EPP

Erythropoietic Protoporphyria (EPP)

Erythropoietic Protoporphyria is estimated to have a frequency of 1:75,000 to 1:200,000 in some Western European populations. EPP is inherited as an autosomal dominant disorder of porphyrin-heme metabolic with a cutaneous and systemic manifestation. During infancy or childhood, the first noticeable signs of EPP are the skin symptoms. EPP can cause liver complications, because of the excess protoporphyrins.

Symptoms:

Skin turns red during or after an exposure to sunlight - even through windows.
Swelling, burning, itching, and discoloration of the skin
Burning often associated with erythema and edema
Waxy, weather-beaten, or cobblestone skin texture
Increase or decrease in red blood cells with red fluorescence in the bone marrow
Liver complications

The skin symptoms occur mostly on the dorsal surfaces of the hands, face, and ears.

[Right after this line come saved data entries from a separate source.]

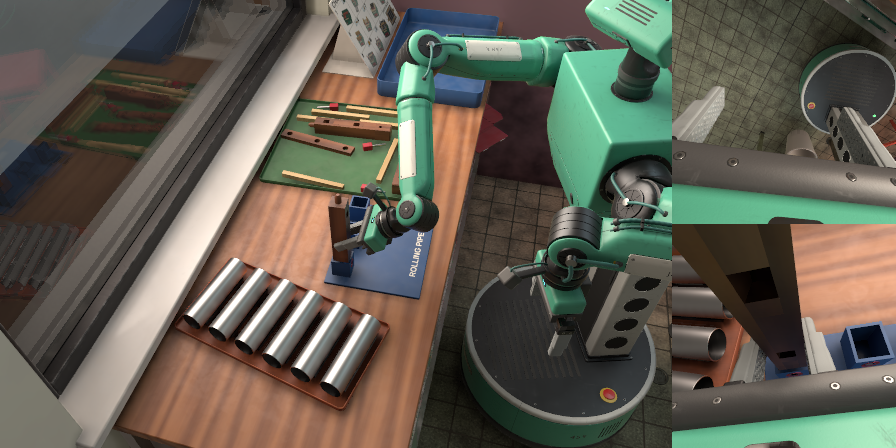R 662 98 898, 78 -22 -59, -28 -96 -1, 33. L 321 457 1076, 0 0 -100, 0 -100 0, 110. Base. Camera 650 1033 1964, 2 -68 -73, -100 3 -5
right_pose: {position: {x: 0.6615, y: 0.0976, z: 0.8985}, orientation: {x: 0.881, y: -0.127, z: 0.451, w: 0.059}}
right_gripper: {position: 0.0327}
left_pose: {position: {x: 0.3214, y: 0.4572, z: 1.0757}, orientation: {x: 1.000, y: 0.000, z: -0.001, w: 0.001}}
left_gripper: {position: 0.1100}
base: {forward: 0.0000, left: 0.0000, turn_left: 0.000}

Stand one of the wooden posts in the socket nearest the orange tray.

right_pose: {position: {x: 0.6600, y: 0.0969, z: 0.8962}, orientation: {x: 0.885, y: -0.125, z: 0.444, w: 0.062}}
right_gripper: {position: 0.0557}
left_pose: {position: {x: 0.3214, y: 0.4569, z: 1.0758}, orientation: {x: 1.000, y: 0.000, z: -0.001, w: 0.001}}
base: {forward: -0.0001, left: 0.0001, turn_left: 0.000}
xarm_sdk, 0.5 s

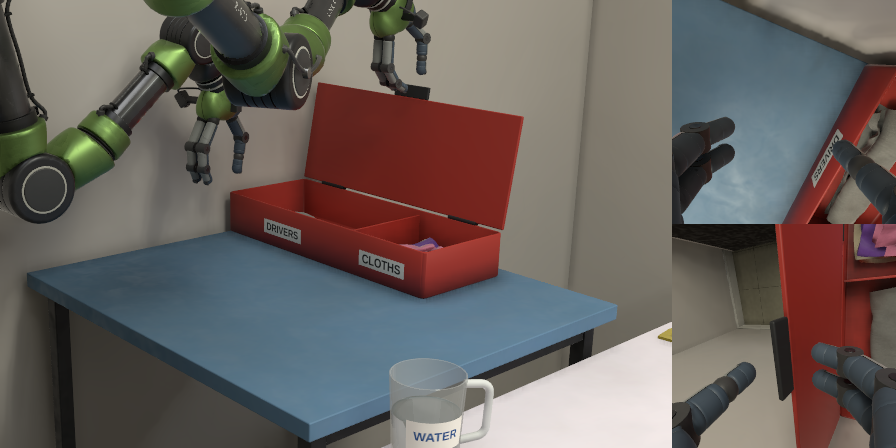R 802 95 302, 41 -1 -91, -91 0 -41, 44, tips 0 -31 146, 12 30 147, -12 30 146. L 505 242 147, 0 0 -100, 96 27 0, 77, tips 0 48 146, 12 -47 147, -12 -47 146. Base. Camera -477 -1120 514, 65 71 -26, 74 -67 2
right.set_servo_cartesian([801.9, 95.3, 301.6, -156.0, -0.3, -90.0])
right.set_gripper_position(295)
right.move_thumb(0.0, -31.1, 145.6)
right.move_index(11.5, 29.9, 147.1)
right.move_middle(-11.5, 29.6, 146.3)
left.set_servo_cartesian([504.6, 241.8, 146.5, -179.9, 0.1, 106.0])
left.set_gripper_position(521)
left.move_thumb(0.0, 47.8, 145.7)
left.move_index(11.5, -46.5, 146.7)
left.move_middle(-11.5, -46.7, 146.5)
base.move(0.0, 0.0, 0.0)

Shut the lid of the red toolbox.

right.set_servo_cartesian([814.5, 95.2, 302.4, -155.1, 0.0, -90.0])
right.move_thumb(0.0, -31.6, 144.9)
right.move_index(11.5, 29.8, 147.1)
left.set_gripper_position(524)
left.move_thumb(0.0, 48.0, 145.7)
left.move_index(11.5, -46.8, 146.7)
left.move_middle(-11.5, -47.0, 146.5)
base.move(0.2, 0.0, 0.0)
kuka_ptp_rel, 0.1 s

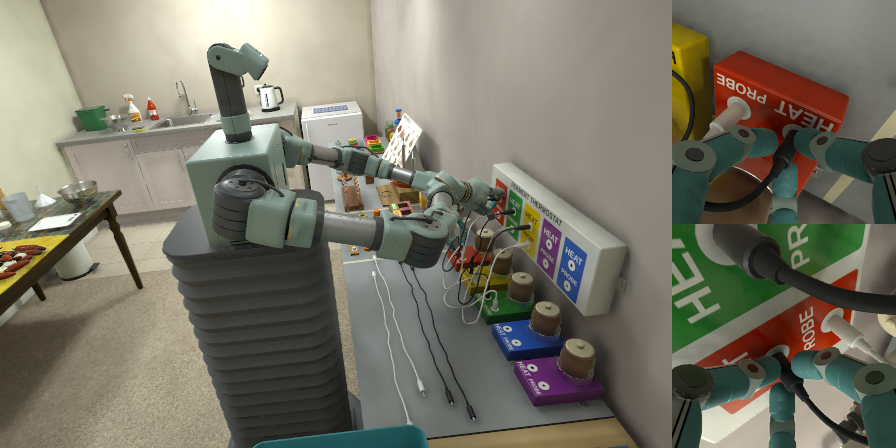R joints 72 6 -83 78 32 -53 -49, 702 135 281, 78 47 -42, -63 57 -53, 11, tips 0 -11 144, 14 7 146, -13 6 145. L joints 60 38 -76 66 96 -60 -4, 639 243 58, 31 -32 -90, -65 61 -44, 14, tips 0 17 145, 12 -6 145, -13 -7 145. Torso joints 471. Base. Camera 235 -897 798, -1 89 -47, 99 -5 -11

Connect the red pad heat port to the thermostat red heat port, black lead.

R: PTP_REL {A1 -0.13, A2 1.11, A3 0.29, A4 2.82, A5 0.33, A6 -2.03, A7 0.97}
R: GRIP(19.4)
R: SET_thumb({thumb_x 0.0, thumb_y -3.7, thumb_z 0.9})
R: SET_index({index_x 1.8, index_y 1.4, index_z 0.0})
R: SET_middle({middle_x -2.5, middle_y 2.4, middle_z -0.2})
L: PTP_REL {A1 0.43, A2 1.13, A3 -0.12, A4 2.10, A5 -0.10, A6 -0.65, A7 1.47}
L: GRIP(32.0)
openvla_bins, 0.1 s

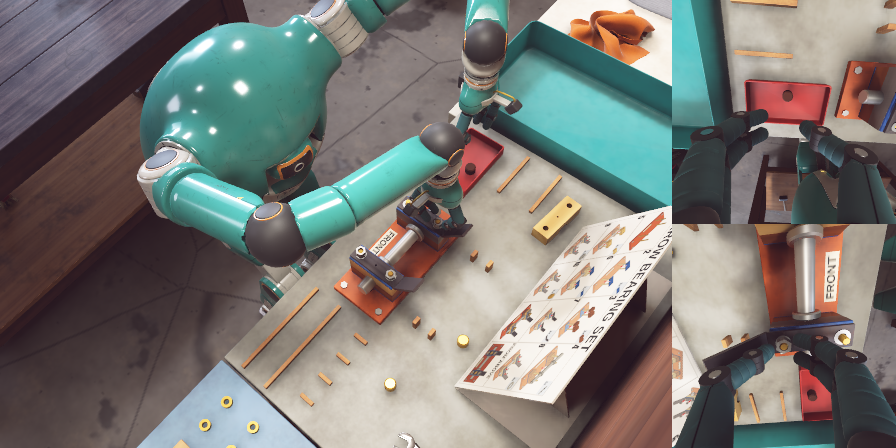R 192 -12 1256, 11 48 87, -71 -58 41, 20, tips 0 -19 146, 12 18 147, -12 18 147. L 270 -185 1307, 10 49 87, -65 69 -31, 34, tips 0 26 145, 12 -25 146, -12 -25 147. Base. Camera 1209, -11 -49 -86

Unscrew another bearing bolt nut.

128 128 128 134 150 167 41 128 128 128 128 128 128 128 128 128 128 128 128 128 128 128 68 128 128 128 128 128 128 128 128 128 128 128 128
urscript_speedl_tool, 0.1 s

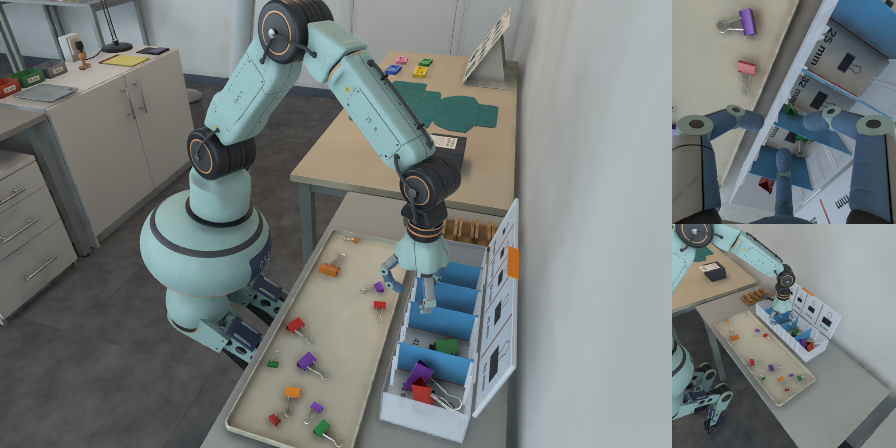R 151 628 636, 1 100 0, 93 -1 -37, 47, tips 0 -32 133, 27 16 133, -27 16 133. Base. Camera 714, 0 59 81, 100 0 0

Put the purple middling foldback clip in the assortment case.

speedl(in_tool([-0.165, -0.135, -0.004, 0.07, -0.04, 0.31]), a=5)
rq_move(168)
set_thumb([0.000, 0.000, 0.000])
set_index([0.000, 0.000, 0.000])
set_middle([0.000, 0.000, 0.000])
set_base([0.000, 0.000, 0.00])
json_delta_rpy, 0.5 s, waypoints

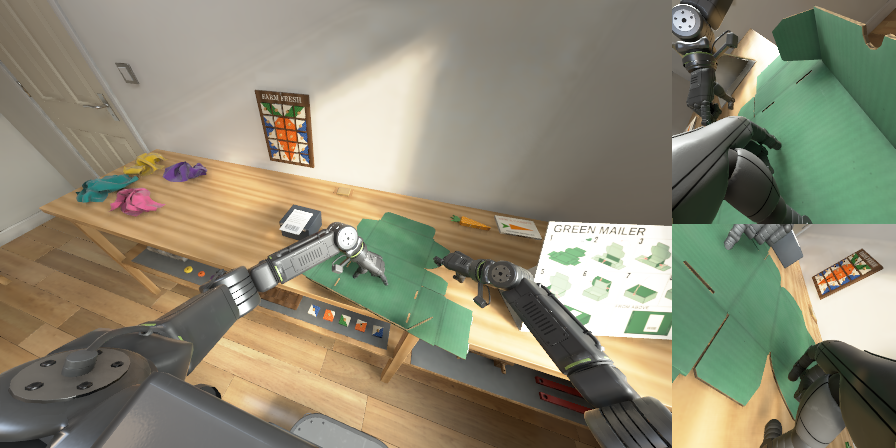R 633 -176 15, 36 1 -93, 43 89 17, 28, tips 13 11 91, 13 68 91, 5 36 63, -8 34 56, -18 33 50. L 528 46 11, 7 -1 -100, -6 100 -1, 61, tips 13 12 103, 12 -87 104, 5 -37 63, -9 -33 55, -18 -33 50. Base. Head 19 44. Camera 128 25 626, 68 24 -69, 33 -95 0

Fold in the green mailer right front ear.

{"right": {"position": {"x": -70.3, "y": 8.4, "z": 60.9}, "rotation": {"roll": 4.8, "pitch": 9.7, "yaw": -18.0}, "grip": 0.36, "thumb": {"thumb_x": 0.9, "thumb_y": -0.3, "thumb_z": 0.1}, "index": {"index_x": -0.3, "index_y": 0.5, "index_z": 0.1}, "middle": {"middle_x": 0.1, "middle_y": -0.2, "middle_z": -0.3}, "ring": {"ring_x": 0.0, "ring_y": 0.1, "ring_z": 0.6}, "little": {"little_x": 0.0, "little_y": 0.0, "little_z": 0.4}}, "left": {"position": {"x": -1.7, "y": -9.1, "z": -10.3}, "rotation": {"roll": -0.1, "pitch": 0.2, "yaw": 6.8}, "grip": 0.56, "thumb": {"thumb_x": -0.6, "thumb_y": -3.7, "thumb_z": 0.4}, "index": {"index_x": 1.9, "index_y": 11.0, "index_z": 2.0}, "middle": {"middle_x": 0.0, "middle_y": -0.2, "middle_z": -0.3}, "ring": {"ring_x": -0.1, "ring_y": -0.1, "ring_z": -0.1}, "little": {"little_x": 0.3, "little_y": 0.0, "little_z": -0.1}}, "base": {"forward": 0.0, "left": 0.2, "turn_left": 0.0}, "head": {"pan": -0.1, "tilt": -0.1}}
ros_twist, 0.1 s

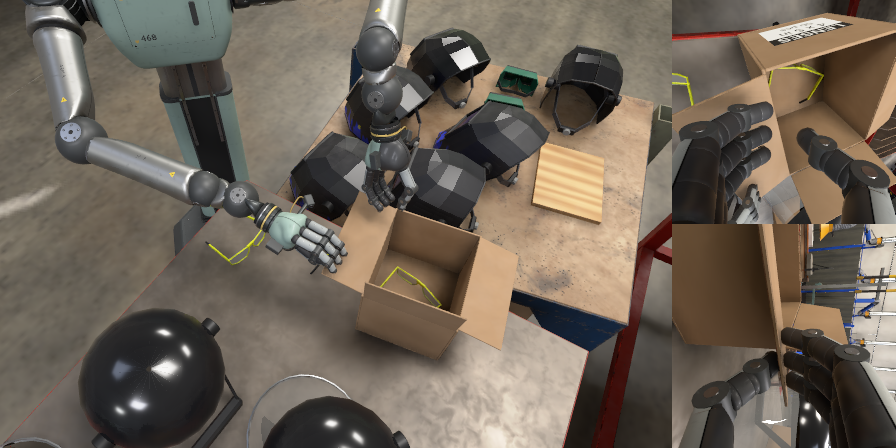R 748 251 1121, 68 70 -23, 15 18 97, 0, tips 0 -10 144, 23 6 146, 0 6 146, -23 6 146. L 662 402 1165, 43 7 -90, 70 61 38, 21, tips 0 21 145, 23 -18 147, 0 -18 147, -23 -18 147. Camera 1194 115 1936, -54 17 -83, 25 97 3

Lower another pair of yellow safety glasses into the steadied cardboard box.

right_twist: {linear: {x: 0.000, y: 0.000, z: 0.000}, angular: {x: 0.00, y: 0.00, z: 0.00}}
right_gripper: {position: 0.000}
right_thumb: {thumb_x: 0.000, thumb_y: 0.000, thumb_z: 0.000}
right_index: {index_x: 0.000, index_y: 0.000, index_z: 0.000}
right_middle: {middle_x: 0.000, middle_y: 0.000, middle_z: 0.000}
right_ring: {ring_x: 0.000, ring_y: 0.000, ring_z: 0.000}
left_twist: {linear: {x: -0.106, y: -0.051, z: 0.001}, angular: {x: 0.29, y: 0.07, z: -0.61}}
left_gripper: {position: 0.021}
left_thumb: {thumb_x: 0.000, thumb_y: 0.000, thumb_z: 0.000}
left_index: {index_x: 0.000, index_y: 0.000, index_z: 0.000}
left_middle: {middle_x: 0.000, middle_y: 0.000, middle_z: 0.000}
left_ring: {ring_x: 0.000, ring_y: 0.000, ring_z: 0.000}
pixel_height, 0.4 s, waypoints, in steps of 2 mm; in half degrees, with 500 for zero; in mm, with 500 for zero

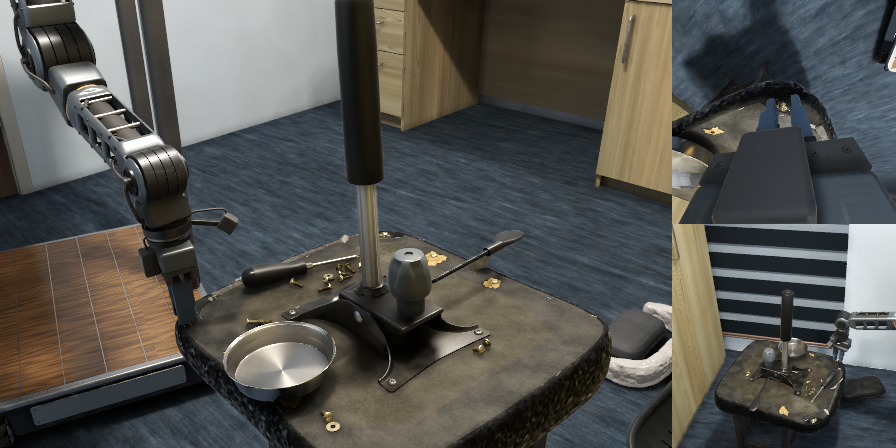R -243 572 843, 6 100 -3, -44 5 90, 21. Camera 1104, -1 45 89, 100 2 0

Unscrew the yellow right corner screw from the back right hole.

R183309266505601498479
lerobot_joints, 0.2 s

The symptoms result after an exposure to a few minutes of sunlight or by repeated exposure day after day. EPP skin symptoms usually go away in 24 hours, although sometimes they can last for several days and can be very painful. Afterwards the skin returns to normal. Sometime minor skin lesions may occur. The liver complication can be more severe. The protoporphyrins deposited in the liver can have a toxic effect on the liver that can lead to a life threatening hepatic dysfunction.